The absence to date of a coherent national policy on colorectal cancer screening is associated with wide variations in views and practice that are inconsistent with the available evidence. If GPs are to be involved in implementing population screening, national policy must be widely and effectively promulgated.

摘要

目的

确定全科医生(GPs)目前对结直肠癌筛查的看法、知识及自我报告的做法。

设计与背景

1996年对1271名全科医生进行全国随机抽样的邮寄调查。

结果指标

全科医生对粪便潜血试验(FOBT)和乙状结肠镜检查在降低“平均风险”患者(无症状且无家族病史)结直肠癌过早死亡方面有效性的看法;对检查频率和目标群体的看法;这些检查的使用情况;以及看法和使用情况的独立预测因素。

结果

回复率为67%。
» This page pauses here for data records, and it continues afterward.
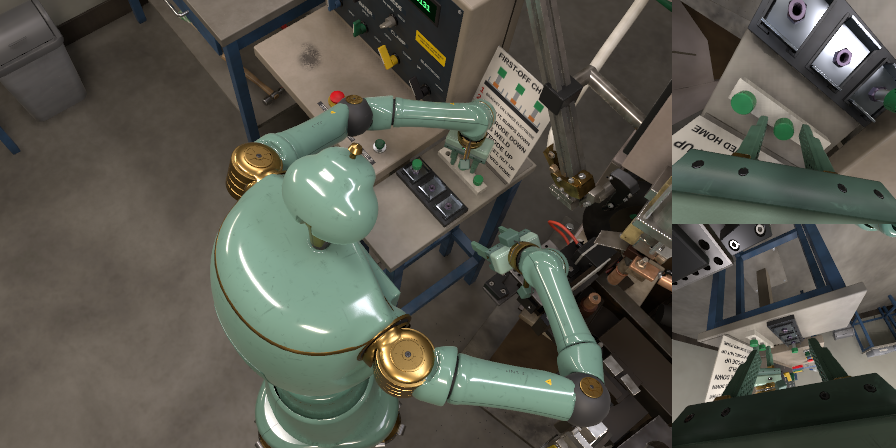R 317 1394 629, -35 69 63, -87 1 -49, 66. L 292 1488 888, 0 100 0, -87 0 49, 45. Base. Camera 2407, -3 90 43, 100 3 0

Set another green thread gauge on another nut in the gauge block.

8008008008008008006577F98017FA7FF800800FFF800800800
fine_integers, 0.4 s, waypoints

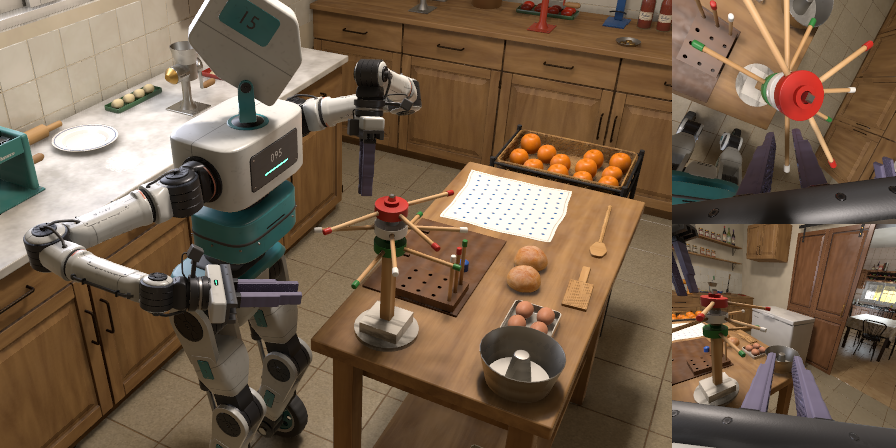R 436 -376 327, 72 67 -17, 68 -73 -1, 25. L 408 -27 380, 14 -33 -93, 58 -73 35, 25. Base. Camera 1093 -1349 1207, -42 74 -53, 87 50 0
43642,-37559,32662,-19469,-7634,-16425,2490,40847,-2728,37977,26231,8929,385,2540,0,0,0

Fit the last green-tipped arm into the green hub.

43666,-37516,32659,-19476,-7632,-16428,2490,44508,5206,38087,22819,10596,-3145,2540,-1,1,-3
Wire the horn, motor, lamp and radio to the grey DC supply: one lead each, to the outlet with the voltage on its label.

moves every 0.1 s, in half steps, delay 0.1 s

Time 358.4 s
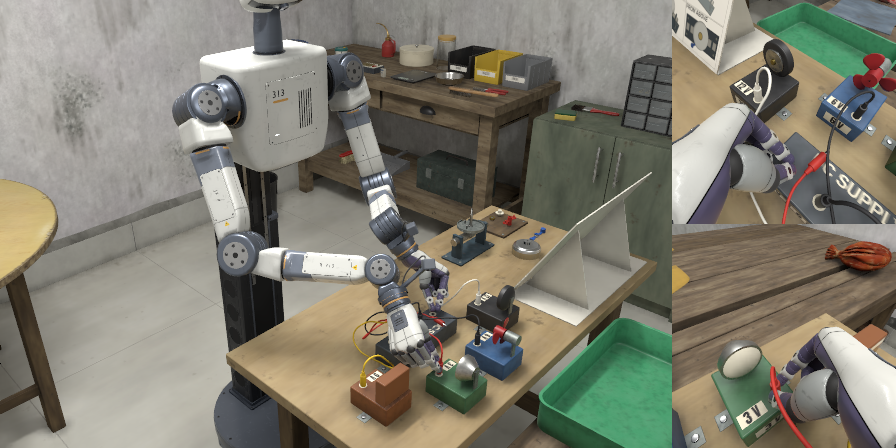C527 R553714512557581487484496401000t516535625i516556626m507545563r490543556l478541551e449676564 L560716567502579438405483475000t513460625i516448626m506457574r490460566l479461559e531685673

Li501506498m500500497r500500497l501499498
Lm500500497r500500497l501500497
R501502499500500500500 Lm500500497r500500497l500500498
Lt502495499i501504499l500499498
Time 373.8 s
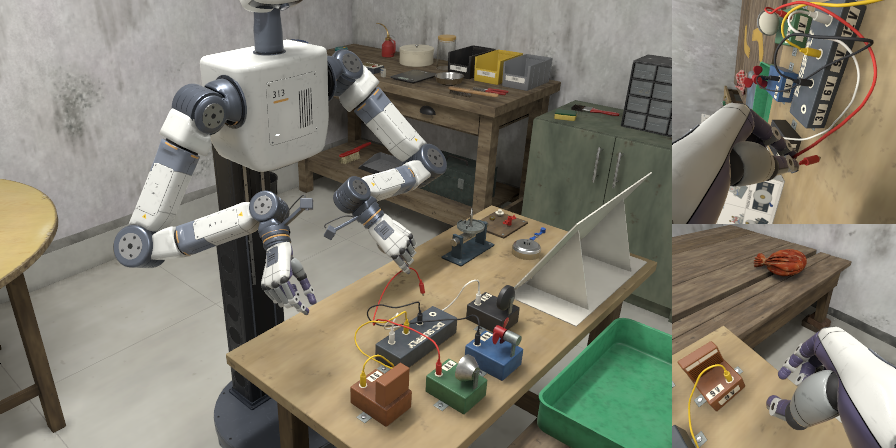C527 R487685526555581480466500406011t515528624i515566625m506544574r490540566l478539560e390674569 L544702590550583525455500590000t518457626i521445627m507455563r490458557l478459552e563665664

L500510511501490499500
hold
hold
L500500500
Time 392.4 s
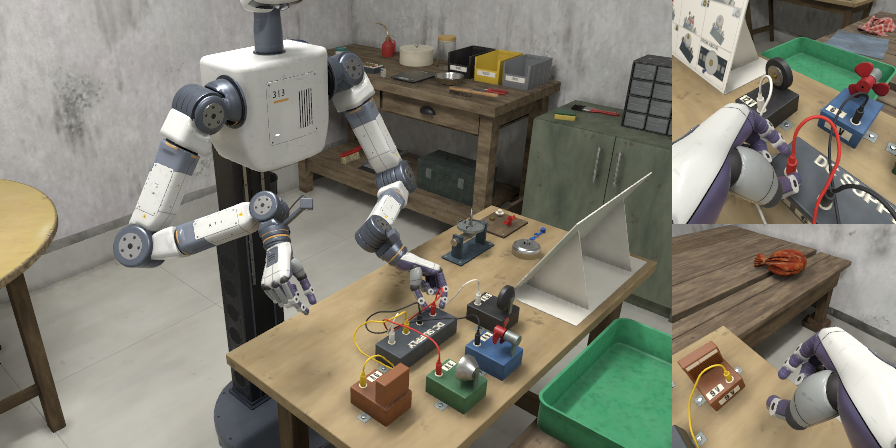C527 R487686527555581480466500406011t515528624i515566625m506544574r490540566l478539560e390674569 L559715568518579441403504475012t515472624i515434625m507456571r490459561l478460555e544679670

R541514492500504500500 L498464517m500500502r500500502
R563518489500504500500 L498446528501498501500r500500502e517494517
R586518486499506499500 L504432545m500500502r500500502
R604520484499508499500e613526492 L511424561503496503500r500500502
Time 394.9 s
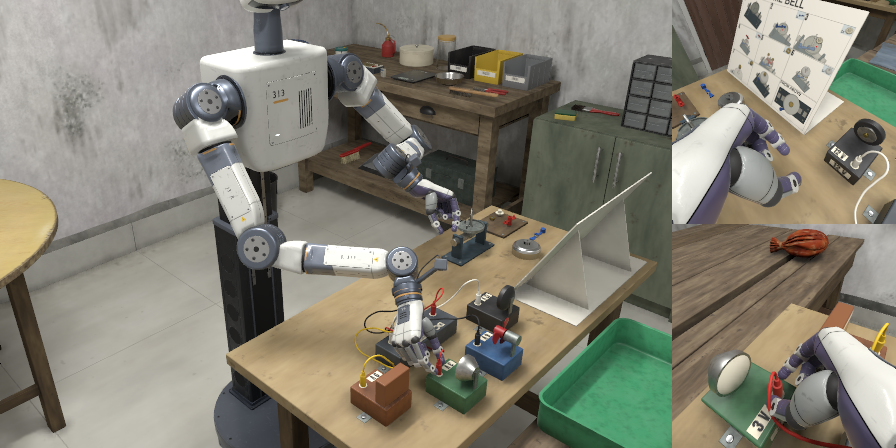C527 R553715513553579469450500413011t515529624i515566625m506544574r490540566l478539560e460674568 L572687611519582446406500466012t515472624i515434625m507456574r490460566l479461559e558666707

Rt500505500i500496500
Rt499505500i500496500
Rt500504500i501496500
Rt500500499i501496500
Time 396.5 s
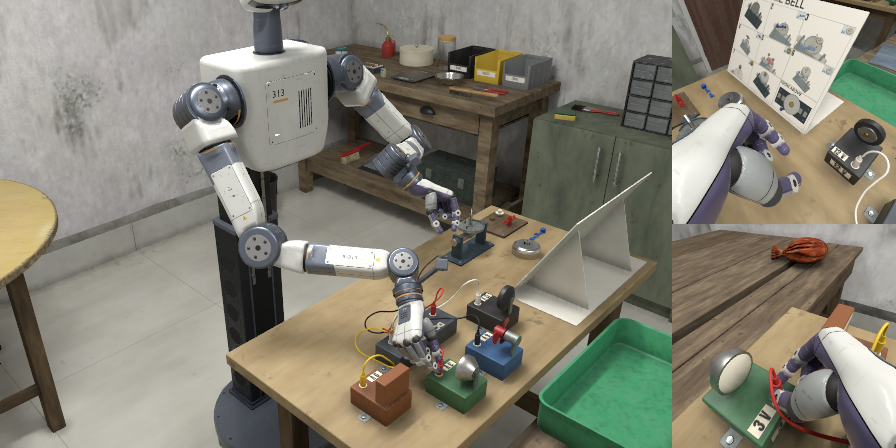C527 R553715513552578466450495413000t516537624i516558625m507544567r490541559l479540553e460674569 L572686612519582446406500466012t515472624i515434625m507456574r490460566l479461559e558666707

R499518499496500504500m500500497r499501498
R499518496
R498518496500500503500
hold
分别有38%和61%的全科医生认为FOBT和乙状结肠镜检查作为筛查测试是有效的,但分别有30%和25%的人不确定。对筛查有效性的信念的独立预测因素包括执业地区(对于FOBT)、男性、对肠道基金会指南的知晓情况(对于乙状结肠镜检查)以及年龄增长(对于两者)。最常选择的筛查频率是FOBT每年一次(29%),乙状结肠镜检查每五年一次(24%),不过分别有19%和26%的人不确定合适的筛查间隔。最常提及的目标群体是年龄超过40岁且有结直肠癌一级亲属的人:63%的全科医生会提供FOBT,74%的全科医生会提供乙状结肠镜检查。不到3%的全科医生可能会采取机会性筛查方法,但15%的全科医生极有可能在为一名58岁男性患者进行专门健康检查时推荐FOBT,为女性患者推荐的比例为9%。

结论

迄今为止,缺乏关于结直肠癌筛查的连贯国家政策,这与观点和做法的广泛差异相关,这些差异与现有证据不一致。如果全科医生要参与实施人群筛查,国家政策必须广泛且有效地颁布。